WC #5 Shadows and Texture

Already, we have seen the importance of shadowing drawing to create the illusion of dimension.  The same dramatic results can be achieved in watercolor rendering.

A shadow is a cooler surface than that which receives direct light.  Review the sketching handouts that illustrate cast and reflected shadows.  You will note that ALL shadows are transparent.  In other words, you can see through the cooler surface t the underneath object.

You can achieve shadows in several ways.

  1. Paint a surface.
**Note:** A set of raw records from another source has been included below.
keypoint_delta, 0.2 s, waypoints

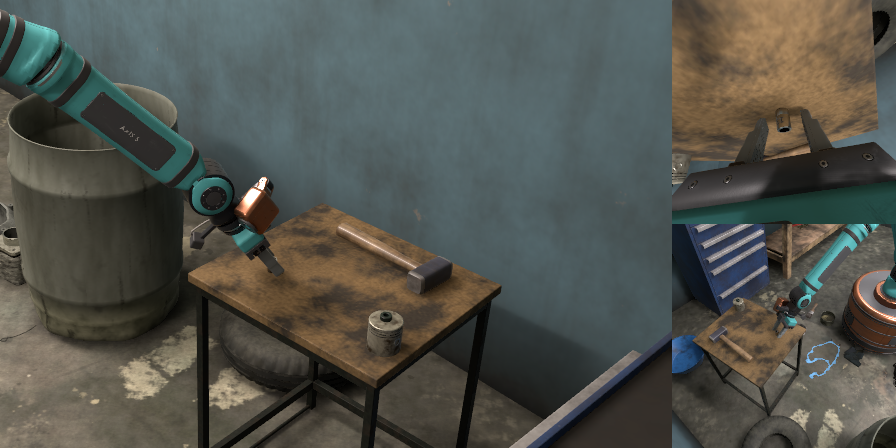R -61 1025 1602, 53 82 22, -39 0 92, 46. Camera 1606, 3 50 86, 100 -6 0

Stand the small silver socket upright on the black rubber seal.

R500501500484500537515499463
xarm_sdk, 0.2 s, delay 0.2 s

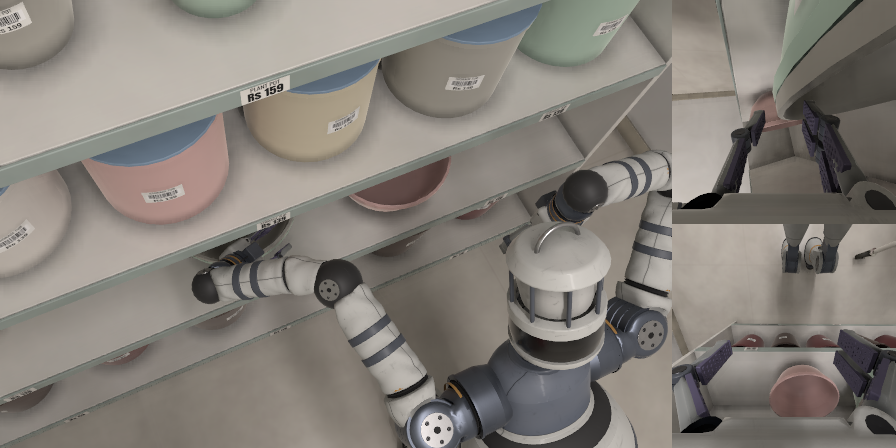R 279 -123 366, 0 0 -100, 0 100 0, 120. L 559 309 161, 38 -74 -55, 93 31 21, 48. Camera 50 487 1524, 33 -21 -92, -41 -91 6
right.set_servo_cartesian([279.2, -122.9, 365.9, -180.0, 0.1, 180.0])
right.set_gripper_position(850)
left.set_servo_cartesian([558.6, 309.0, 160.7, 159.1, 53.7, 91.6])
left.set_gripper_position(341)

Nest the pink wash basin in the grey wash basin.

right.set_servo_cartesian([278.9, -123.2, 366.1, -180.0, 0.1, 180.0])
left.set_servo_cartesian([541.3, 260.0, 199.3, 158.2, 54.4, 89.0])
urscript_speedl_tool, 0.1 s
Allow it to dry.  Mix a lower intensity of the surface color making certain you do not change the value.  Paint over the surface with this coat to form the shadow.  To lower the intensity, add the compliment.  I usually make it cooler as well.
  2. Paint the surface.  While the object is still wet, add to the shadow area a small amount of the compliment color and blend it into a shadow.
  3. Paint all the shadows first wit a very high value, very transparent blue or purple.  Allow drying.  Then glaze over the top with the true color.
  4. Experiment 

In class you will draw cubes and paint them with light using the methods above.

Assignment:

  1. Draw a rock or bolder form a picture or real life that shows a lighting source.   Concentrate on the shadows and texture.
  2. Drape a piece of cloth in an interesting arrangement (if you have fabric window curtains, you may use them).  Shine a single source on the fabric, lightly sketch it and then render the composition. 

WC #6 Costume Plate

A costume rendering or plate is a drawing to communicate both for the director and artistic team and as a colored working drawing for the costume shop.  The way you render the shadow determines the weave of the fabric and how you want it to drape on the human figure.  The ways you render the highlights determine the texture of the fabric/s.  In most cases, costume plates should be done as if it is photo-realism.
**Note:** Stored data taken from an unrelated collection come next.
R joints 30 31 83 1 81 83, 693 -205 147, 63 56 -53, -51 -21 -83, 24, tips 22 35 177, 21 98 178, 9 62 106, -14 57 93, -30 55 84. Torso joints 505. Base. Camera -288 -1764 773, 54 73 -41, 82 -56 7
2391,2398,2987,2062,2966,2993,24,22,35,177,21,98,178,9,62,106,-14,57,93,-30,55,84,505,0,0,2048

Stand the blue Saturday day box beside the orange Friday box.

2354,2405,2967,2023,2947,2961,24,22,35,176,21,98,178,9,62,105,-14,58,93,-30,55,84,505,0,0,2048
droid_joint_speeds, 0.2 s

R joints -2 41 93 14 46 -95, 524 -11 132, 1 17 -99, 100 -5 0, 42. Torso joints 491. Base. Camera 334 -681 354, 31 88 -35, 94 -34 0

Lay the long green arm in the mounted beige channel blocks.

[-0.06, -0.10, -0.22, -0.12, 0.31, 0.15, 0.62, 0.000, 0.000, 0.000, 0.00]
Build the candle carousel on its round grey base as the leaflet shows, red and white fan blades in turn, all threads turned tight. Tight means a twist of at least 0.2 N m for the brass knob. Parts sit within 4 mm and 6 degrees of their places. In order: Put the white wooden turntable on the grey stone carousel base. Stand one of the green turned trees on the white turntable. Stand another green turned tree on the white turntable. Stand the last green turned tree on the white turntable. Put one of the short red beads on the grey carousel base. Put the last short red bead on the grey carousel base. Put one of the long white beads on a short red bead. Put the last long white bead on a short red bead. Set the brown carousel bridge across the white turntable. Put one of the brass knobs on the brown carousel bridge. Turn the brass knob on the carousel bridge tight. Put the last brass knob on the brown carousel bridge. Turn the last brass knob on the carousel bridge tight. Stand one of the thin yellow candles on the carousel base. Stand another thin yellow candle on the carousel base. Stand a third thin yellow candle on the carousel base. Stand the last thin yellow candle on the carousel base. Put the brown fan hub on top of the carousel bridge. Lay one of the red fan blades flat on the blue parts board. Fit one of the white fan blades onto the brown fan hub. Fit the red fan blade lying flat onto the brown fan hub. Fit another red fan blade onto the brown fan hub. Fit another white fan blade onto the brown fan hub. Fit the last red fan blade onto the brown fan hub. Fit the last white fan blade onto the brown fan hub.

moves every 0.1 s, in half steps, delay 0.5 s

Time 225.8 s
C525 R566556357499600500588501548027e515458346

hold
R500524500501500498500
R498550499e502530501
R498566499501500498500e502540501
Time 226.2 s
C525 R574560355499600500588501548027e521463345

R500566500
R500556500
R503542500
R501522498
Photocopy the costumed figures you drew in the figure-drawing unit.  Transfer these drawings to your watercolor board or paper.  Render them. 

WC #7 Landscape

In this brief unit, you have explored the rich beauty of watercolor as a color medium that captures and recreates light.  Theatre designers, or for that matter any artist who uses the mood of lighting, should consider watercolor as a means to graphically communicate scene designs, painter elevations, property sketches, costume plates, and in some cases, lighting sketches.  In this unit, you have explored the fundamental graphic skills to communicate with watercolor.  I would not expect you to have mastered watercolor rendering.  It takes practice, which means the disciplined desire to spend the necessary time to train yourself.  Knowledge is often the product of time, patience and failures.

Your last assignment is to execute a watercolor rendering of one of our drawing either from the sketching unit or from your sketchbook.  Before you do this project, you must receive my approval of the drawing you would like to render.

The following are my suggestions for attacking the painting.

Your preparation is perhaps the most important step in the process. 

Background, middle ground and foregrounds.

Just like a photograph, focus is achieved with detail.  The background is the least detailed, and then the middle ground; finally, the most detailed area is in the foreground.

Paint the background first.  It will set the tone for the painting.  In a landscape, a bright, light sky means a sunny day.  A dark sky is something different.  The background established the shadows.  Bright equals sharp shadows, etc.  Think about it.

Block in larger colored area.  This establishes an overall color sense for the painting.  It is also called a “whiteout”.  This means you eliminate all white from the painting before working on details.

Detail the middle ground objects with shadows and high lights.

Super detail the foreground area.

Do touch-ups.

Go back and add black or maybe use a colored pencil to add sharpness.